Create Accessible Captions and Transcripts

Captions and transcripts are valuable tools that provide access to audio content. Captions describe dialogue, music, and sound effects in videos, while transcripts are documents that describe audio-only and video-only content, such as podcasts and animations.

To learn more about when and why to use captions and transcripts, review the resource Creating Accessible Synchronized Media.

General Guidelines for Captions

Captions are typically required for videos that have an audio track. When creating captions for any pre-recorded video with audio, follow these general guidelines:

Synchronize the captions to the corresponding audio in the audio track. The text and the speech or sound that the text describes must appear at the same time.
Use appropriate spelling, grammar, and punctuation. Captions must have at least 99% accuracy to be readable.
Keep captions on screen long enough for viewers to read the text.
Keep captions off the screen when no meaningful sounds are introduced.
Use a consistent style throughout the captions for identifying speakers, sound effects, and music.

General Guidelines for Transcripts

When creating transcripts for videos and audio-only and video-only content, follow these guidelines:

For audio-only content, use the same guidelines as captions for determining which sounds to transcribe and what audio information must be included.
For video content, use the same guidelines as audio descriptions for determining which imagery to describe and what visual information must be included.
Ensure that users can access the transcript in the same place as the original content.
Provide the transcript in an accessible format, like a Section 508-conformant web page, a plain text file, or a conformant Microsoft Word document.

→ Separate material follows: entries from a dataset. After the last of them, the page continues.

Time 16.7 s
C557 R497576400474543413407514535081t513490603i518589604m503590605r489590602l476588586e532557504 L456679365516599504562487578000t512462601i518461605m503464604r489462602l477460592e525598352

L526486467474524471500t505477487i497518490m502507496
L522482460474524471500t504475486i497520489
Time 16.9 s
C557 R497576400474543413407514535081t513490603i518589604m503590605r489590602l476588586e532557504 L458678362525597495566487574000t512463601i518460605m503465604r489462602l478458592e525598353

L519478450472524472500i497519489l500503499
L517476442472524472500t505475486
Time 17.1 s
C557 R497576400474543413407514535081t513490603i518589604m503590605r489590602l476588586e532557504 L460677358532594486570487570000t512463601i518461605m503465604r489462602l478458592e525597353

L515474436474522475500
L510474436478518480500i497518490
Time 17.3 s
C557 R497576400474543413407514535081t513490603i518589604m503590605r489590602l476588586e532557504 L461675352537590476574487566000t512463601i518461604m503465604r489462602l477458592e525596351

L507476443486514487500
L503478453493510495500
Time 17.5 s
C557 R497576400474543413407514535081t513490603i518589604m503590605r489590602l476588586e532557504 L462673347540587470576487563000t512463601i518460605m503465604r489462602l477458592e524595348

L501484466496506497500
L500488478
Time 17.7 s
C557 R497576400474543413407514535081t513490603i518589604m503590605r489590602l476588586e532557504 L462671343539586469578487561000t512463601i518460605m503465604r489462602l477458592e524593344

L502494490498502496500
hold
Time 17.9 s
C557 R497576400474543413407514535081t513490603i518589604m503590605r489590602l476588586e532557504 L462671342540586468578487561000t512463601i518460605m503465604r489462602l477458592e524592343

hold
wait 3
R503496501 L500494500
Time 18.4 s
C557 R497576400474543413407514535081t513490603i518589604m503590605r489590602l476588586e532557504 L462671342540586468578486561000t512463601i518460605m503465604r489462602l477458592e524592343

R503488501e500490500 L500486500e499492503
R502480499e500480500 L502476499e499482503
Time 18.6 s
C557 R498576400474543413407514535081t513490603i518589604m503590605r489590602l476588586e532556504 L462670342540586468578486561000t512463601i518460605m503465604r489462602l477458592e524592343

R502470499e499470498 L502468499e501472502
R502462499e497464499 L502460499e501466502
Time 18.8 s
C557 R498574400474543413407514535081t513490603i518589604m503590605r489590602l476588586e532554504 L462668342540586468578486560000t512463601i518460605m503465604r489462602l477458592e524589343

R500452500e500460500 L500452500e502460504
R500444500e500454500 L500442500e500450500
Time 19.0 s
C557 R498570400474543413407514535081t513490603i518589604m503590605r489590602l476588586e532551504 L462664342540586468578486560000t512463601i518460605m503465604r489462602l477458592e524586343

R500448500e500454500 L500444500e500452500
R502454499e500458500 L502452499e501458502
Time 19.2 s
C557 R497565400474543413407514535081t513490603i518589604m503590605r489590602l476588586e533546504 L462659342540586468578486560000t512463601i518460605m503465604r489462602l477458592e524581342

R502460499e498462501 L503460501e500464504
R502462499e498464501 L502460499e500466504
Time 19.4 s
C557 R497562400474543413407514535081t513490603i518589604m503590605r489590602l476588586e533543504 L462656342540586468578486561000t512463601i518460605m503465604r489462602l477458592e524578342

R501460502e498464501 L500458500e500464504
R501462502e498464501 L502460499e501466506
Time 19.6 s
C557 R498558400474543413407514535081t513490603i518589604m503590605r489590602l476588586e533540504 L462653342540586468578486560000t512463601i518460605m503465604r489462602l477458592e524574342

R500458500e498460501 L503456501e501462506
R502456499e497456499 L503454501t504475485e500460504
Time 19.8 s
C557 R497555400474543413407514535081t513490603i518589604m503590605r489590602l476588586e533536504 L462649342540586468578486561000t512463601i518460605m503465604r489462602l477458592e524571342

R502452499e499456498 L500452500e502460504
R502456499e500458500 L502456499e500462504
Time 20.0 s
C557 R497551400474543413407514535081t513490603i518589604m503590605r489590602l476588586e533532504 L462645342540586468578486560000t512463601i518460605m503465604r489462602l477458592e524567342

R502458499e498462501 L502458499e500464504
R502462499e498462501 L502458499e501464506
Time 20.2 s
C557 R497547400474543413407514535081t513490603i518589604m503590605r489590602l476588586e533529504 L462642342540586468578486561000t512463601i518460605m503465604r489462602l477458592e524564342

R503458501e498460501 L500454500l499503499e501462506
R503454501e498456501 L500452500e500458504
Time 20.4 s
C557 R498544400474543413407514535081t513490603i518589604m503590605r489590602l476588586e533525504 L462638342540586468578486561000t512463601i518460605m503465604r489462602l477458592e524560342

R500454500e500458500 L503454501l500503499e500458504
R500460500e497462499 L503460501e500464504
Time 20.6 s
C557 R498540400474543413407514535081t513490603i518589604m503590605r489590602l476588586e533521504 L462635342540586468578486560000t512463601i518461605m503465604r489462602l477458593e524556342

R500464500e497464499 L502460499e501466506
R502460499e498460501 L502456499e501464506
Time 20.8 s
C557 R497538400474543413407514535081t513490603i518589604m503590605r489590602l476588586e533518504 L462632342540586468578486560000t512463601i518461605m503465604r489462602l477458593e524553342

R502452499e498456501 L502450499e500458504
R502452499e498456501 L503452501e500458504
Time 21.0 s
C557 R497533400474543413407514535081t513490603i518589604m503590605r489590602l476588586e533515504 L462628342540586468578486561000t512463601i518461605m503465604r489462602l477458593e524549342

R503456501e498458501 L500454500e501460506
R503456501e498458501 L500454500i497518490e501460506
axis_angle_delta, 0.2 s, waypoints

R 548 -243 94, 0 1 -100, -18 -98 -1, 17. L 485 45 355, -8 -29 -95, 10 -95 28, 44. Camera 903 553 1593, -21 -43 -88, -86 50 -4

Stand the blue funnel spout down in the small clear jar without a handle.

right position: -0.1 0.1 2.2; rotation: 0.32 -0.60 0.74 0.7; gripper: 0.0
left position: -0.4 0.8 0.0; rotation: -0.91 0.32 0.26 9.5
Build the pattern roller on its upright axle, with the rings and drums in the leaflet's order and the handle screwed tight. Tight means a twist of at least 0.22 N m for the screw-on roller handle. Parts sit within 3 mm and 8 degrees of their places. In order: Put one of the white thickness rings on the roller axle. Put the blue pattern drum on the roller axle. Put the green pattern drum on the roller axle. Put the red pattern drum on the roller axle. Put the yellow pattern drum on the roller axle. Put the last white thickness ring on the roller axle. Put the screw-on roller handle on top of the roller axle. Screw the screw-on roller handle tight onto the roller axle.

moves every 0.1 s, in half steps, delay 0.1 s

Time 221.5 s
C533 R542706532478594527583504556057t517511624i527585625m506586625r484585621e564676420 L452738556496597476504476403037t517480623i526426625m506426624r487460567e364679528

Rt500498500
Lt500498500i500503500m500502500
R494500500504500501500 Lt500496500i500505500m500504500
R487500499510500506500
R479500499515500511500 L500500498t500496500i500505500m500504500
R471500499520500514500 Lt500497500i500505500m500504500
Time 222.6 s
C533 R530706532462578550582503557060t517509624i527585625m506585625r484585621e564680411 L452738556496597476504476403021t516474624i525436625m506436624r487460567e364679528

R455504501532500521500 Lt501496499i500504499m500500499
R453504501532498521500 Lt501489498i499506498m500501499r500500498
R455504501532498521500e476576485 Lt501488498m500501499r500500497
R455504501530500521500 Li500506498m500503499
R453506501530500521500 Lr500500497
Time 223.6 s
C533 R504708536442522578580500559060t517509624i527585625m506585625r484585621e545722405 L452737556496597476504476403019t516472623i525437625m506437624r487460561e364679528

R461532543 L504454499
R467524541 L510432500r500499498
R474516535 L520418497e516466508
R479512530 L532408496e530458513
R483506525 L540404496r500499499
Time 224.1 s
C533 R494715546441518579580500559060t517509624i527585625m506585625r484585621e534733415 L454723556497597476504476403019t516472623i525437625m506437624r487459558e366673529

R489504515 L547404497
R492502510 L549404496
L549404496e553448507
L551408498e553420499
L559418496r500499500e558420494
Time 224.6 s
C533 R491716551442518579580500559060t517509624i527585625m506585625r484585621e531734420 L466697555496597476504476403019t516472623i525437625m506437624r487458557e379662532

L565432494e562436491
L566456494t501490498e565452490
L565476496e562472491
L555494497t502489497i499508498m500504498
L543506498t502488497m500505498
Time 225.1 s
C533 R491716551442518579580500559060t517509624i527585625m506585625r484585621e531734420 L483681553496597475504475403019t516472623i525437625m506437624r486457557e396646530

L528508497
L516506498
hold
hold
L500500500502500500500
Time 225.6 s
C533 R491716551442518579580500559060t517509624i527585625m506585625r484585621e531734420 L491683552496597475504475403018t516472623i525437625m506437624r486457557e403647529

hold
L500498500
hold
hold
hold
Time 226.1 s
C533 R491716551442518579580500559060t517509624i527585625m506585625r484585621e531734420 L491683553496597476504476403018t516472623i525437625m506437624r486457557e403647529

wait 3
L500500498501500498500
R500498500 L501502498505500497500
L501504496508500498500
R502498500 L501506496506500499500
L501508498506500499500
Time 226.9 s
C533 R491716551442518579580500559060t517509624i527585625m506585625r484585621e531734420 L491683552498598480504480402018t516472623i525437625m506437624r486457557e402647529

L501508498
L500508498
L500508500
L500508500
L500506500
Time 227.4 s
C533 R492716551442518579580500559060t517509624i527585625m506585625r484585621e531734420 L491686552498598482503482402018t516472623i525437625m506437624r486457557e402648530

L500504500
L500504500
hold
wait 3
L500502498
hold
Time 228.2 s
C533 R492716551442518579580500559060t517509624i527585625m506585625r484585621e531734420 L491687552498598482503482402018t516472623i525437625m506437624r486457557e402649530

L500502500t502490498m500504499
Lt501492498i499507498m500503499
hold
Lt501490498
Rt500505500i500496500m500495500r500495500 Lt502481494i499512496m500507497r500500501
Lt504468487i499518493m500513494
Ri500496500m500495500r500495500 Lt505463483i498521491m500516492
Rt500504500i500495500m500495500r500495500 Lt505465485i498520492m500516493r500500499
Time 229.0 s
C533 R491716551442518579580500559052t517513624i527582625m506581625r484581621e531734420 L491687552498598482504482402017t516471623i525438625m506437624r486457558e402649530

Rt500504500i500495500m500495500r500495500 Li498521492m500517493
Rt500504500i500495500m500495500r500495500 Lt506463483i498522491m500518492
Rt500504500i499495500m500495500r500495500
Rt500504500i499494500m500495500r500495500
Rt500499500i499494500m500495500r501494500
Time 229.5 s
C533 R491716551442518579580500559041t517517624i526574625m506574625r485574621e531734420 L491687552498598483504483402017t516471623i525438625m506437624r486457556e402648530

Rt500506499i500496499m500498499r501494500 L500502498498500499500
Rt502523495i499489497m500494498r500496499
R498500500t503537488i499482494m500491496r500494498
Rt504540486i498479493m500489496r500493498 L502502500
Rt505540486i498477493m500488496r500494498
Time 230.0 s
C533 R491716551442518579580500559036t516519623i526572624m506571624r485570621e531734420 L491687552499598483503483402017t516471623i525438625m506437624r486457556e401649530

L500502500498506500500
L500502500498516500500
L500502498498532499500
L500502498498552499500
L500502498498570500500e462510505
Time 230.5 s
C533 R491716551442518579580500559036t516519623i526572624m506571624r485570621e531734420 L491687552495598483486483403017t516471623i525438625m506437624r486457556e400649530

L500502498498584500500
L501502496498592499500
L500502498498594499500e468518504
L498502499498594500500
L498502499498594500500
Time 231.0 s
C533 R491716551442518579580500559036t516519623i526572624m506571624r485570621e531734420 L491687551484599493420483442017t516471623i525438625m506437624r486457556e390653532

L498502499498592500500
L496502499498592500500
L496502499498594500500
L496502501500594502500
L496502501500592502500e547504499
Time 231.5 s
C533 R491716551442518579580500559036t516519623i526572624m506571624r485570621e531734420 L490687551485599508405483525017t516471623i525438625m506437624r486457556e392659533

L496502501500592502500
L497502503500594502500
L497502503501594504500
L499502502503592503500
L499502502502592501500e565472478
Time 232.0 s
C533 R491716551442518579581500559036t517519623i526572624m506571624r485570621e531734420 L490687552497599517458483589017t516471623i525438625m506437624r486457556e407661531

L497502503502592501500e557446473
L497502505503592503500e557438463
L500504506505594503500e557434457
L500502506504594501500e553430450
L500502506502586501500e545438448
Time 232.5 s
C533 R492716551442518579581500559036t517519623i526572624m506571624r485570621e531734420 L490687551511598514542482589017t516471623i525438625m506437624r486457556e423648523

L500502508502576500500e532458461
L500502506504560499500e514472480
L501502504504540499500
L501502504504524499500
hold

Creating a Caption-Friendly Video

The best way to make content accessible is to plan for it from the beginning. You can make your video caption-friendly as you plan and develop it and avoid several major accessibility issues when it’s time to make the captions.

When creating video content, follow these guidelines:

Avoid overlapping voices whenever possible.
Have speakers talk at a normal or slow pace. When the speech in a video is too fast, a captioner has to choose between keeping the captions on screen for too short of a time or allowing the captions to fall out of sync with the audio. Generally, speech that is over 180 words per minute (an average of 3 words per second) may be too fast for captions.
Keep any on-screen text in the top two-thirds of the screen. Most video players display the captions in the lower third section of the screen, and may not allow you to move the captions when video text appears in that area.

Displaying Captions

When determining how captions appear on a video, follow these guidelines:

Ensure that the font style, size, and color meet all Section 508 requirements for readable body text. Section 508 best practice is to use a sans serif font, like Helvetica or Arial. As a default, use an 18-point font size and white text on a black translucent background. Adjust or change these as needed to ensure readability for the video player used.
Use the same caption text and background color for all captions. Do not change the text color or the caption background color, since users with color blindness cannot see these differences.
Use no more than two lines of text at a time, with no more than 45 characters per line (though fewer characters per line is ideal).
Display the captions in the center of the lower one-third section of the video, except when it blocks important text, like signs or person identifiers.
Avoid scrolling, flashing, and other distracting animation effects. The text must remain in the same position long enough for the viewer to read it.
If you can customize the settings available within the video player, allow users to change caption settings, like the font size, color, and placement. Ensure that the captions are written so that changing these settings does not change their meaning, like when a change in the font size changes where the captions appear on the screen.

Example

In Figure 1, the font, text size, color, and placement all meet Section 508 requirements and best practices. It is in the lower part of the screen, centered, and the text is in a sans serif font with a font size of 18 points. The text is white with a slightly translucent background, and is 44 characters long.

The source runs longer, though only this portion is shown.